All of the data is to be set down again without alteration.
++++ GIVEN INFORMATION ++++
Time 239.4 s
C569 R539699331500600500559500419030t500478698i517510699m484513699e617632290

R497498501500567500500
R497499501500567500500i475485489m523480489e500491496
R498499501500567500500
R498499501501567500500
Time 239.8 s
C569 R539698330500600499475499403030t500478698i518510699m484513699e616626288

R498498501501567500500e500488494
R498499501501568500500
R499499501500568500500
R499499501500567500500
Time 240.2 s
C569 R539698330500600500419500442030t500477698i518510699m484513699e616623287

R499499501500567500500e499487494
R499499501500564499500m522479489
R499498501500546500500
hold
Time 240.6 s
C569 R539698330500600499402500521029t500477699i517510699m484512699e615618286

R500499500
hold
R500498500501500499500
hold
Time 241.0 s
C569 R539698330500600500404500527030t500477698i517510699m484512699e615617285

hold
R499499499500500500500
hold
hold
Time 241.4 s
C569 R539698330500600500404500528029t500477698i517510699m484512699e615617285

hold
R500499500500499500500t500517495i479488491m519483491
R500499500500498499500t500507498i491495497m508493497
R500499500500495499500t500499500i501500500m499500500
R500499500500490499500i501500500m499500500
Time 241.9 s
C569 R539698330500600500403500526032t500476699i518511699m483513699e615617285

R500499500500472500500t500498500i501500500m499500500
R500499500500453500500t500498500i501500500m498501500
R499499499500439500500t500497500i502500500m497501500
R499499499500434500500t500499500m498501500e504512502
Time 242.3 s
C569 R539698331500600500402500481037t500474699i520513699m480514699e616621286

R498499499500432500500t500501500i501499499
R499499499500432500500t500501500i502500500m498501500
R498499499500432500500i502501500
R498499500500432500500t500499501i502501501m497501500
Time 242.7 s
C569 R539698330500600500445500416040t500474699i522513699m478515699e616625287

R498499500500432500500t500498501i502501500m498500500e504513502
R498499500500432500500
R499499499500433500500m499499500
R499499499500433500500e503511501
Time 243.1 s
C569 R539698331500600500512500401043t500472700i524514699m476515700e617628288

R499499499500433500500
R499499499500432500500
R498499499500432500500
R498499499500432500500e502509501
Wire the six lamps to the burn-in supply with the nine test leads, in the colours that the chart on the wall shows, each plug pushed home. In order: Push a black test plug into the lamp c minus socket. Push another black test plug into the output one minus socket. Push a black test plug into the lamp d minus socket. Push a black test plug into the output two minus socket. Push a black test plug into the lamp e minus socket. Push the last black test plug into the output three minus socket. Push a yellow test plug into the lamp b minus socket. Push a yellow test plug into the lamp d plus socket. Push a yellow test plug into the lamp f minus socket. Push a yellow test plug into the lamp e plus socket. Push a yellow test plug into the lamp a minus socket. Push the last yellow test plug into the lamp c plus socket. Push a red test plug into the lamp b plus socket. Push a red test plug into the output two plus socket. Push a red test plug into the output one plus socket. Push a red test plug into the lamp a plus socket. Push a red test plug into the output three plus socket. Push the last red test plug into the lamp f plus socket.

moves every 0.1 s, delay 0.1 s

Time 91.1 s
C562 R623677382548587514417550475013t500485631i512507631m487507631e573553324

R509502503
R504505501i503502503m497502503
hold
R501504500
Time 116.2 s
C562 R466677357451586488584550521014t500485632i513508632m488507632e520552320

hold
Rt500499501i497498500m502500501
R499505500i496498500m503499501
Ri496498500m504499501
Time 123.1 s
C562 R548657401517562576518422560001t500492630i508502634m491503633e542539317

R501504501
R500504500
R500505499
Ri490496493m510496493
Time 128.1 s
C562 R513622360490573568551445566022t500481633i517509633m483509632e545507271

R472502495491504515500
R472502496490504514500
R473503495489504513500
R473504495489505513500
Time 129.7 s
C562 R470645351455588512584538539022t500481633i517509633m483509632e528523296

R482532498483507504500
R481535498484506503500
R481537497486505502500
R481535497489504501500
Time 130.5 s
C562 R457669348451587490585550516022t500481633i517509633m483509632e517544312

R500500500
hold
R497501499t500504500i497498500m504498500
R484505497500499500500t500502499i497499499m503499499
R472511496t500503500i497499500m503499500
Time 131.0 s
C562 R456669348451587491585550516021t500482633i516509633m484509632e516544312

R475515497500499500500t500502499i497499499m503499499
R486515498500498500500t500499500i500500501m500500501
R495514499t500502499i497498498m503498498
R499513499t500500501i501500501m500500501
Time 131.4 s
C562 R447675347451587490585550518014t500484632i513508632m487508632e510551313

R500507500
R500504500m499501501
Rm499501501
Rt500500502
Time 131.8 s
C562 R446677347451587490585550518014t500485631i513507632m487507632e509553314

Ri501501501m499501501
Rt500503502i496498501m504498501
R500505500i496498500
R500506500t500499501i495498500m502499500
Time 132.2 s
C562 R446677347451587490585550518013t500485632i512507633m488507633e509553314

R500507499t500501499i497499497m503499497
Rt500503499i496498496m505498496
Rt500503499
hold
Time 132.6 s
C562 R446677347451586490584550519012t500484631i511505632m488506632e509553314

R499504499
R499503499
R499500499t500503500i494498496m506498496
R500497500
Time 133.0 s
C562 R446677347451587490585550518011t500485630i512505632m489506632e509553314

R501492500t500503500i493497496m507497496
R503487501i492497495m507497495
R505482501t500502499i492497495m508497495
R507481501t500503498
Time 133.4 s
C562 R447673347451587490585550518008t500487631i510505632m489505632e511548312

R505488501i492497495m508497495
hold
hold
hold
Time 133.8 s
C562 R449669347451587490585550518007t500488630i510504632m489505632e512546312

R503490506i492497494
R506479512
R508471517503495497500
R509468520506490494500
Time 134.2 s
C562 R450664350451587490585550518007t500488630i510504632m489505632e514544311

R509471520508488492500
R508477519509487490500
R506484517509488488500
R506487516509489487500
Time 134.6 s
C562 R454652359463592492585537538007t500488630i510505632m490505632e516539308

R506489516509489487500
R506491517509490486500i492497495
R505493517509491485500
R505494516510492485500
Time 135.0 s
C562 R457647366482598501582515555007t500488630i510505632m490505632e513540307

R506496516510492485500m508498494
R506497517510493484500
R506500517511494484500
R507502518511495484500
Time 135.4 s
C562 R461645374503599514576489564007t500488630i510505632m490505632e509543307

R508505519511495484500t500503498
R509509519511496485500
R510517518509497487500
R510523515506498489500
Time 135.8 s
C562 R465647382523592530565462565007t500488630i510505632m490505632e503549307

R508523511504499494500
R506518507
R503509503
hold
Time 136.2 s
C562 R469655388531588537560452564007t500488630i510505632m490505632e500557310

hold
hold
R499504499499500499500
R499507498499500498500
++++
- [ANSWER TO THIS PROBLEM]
Time 239.4 s
C569 R539699331500600500559500419030t500478698i517510699m484513699e617632290

R497498501500567500500
R497499501500567500500i475485489m523480489e500491496
R498499501500567500500
R498499501501567500500
Time 239.8 s
C569 R539698330500600499475499403030t500478698i518510699m484513699e616626288

R498498501501567500500e500488494
R498499501501568500500
R499499501500568500500
R499499501500567500500
Time 240.2 s
C569 R539698330500600500419500442030t500477698i518510699m484513699e616623287

R499499501500567500500e499487494
R499499501500564499500m522479489
R499498501500546500500
hold
Time 240.6 s
C569 R539698330500600499402500521029t500477699i517510699m484512699e615618286

R500499500
hold
R500498500501500499500
hold
Time 241.0 s
C569 R539698330500600500404500527030t500477698i517510699m484512699e615617285

hold
R499499499500500500500
hold
hold
Time 241.4 s
C569 R539698330500600500404500528029t500477698i517510699m484512699e615617285

hold
R500499500500499500500t500517495i479488491m519483491
R500499500500498499500t500507498i491495497m508493497
R500499500500495499500t500499500i501500500m499500500
R500499500500490499500i501500500m499500500
Time 241.9 s
C569 R539698330500600500403500526032t500476699i518511699m483513699e615617285

R500499500500472500500t500498500i501500500m499500500
R500499500500453500500t500498500i501500500m498501500
R499499499500439500500t500497500i502500500m497501500
R499499499500434500500t500499500m498501500e504512502
Time 242.3 s
C569 R539698331500600500402500481037t500474699i520513699m480514699e616621286

R498499499500432500500t500501500i501499499
R499499499500432500500t500501500i502500500m498501500
R498499499500432500500i502501500
R498499500500432500500t500499501i502501501m497501500
Time 242.7 s
C569 R539698330500600500445500416040t500474699i522513699m478515699e616625287

R498499500500432500500t500498501i502501500m498500500e504513502
R498499500500432500500
R499499499500433500500m499499500
R499499499500433500500e503511501
Time 243.1 s
C569 R539698331500600500512500401043t500472700i524514699m476515700e617628288

R499499499500433500500
R499499499500432500500
R498499499500432500500
R498499499500432500500e502509501
Wire the six lamps to the burn-in supply with the nine test leads, in the colours that the chart on the wall shows, each plug pushed home. In order: Push a black test plug into the lamp c minus socket. Push another black test plug into the output one minus socket. Push a black test plug into the lamp d minus socket. Push a black test plug into the output two minus socket. Push a black test plug into the lamp e minus socket. Push the last black test plug into the output three minus socket. Push a yellow test plug into the lamp b minus socket. Push a yellow test plug into the lamp d plus socket. Push a yellow test plug into the lamp f minus socket. Push a yellow test plug into the lamp e plus socket. Push a yellow test plug into the lamp a minus socket. Push the last yellow test plug into the lamp c plus socket. Push a red test plug into the lamp b plus socket. Push a red test plug into the output two plus socket. Push a red test plug into the output one plus socket. Push a red test plug into the lamp a plus socket. Push a red test plug into the output three plus socket. Push the last red test plug into the lamp f plus socket.

moves every 0.1 s, delay 0.1 s

Time 91.1 s
C562 R623677382548587514417550475013t500485631i512507631m487507631e573553324

R509502503
R504505501i503502503m497502503
hold
R501504500
Time 116.2 s
C562 R466677357451586488584550521014t500485632i513508632m488507632e520552320

hold
Rt500499501i497498500m502500501
R499505500i496498500m503499501
Ri496498500m504499501
Time 123.1 s
C562 R548657401517562576518422560001t500492630i508502634m491503633e542539317

R501504501
R500504500
R500505499
Ri490496493m510496493
Time 128.1 s
C562 R513622360490573568551445566022t500481633i517509633m483509632e545507271

R472502495491504515500
R472502496490504514500
R473503495489504513500
R473504495489505513500
Time 129.7 s
C562 R470645351455588512584538539022t500481633i517509633m483509632e528523296

R482532498483507504500
R481535498484506503500
R481537497486505502500
R481535497489504501500
Time 130.5 s
C562 R457669348451587490585550516022t500481633i517509633m483509632e517544312

R500500500
hold
R497501499t500504500i497498500m504498500
R484505497500499500500t500502499i497499499m503499499
R472511496t500503500i497499500m503499500
Time 131.0 s
C562 R456669348451587491585550516021t500482633i516509633m484509632e516544312

R475515497500499500500t500502499i497499499m503499499
R486515498500498500500t500499500i500500501m500500501
R495514499t500502499i497498498m503498498
R499513499t500500501i501500501m500500501
Time 131.4 s
C562 R447675347451587490585550518014t500484632i513508632m487508632e510551313

R500507500
R500504500m499501501
Rm499501501
Rt500500502
Time 131.8 s
C562 R446677347451587490585550518014t500485631i513507632m487507632e509553314

Ri501501501m499501501
Rt500503502i496498501m504498501
R500505500i496498500
R500506500t500499501i495498500m502499500
Time 132.2 s
C562 R446677347451587490585550518013t500485632i512507633m488507633e509553314

R500507499t500501499i497499497m503499497
Rt500503499i496498496m505498496
Rt500503499
hold
Time 132.6 s
C562 R446677347451586490584550519012t500484631i511505632m488506632e509553314

R499504499
R499503499
R499500499t500503500i494498496m506498496
R500497500
Time 133.0 s
C562 R446677347451587490585550518011t500485630i512505632m489506632e509553314

R501492500t500503500i493497496m507497496
R503487501i492497495m507497495
R505482501t500502499i492497495m508497495
R507481501t500503498
Time 133.4 s
C562 R447673347451587490585550518008t500487631i510505632m489505632e511548312

R505488501i492497495m508497495
hold
hold
hold
Time 133.8 s
C562 R449669347451587490585550518007t500488630i510504632m489505632e512546312

R503490506i492497494
R506479512
R508471517503495497500
R509468520506490494500
Time 134.2 s
C562 R450664350451587490585550518007t500488630i510504632m489505632e514544311

R509471520508488492500
R508477519509487490500
R506484517509488488500
R506487516509489487500
Time 134.6 s
C562 R454652359463592492585537538007t500488630i510505632m490505632e516539308

R506489516509489487500
R506491517509490486500i492497495
R505493517509491485500
R505494516510492485500
Time 135.0 s
C562 R457647366482598501582515555007t500488630i510505632m490505632e513540307

R506496516510492485500m508498494
R506497517510493484500
R506500517511494484500
R507502518511495484500
Time 135.4 s
C562 R461645374503599514576489564007t500488630i510505632m490505632e509543307

R508505519511495484500t500503498
R509509519511496485500
R510517518509497487500
R510523515506498489500
Time 135.8 s
C562 R465647382523592530565462565007t500488630i510505632m490505632e503549307

R508523511504499494500
R506518507
R503509503
hold
Time 136.2 s
C562 R469655388531588537560452564007t500488630i510505632m490505632e500557310

hold
hold
R499504499499500499500
R499507498499500498500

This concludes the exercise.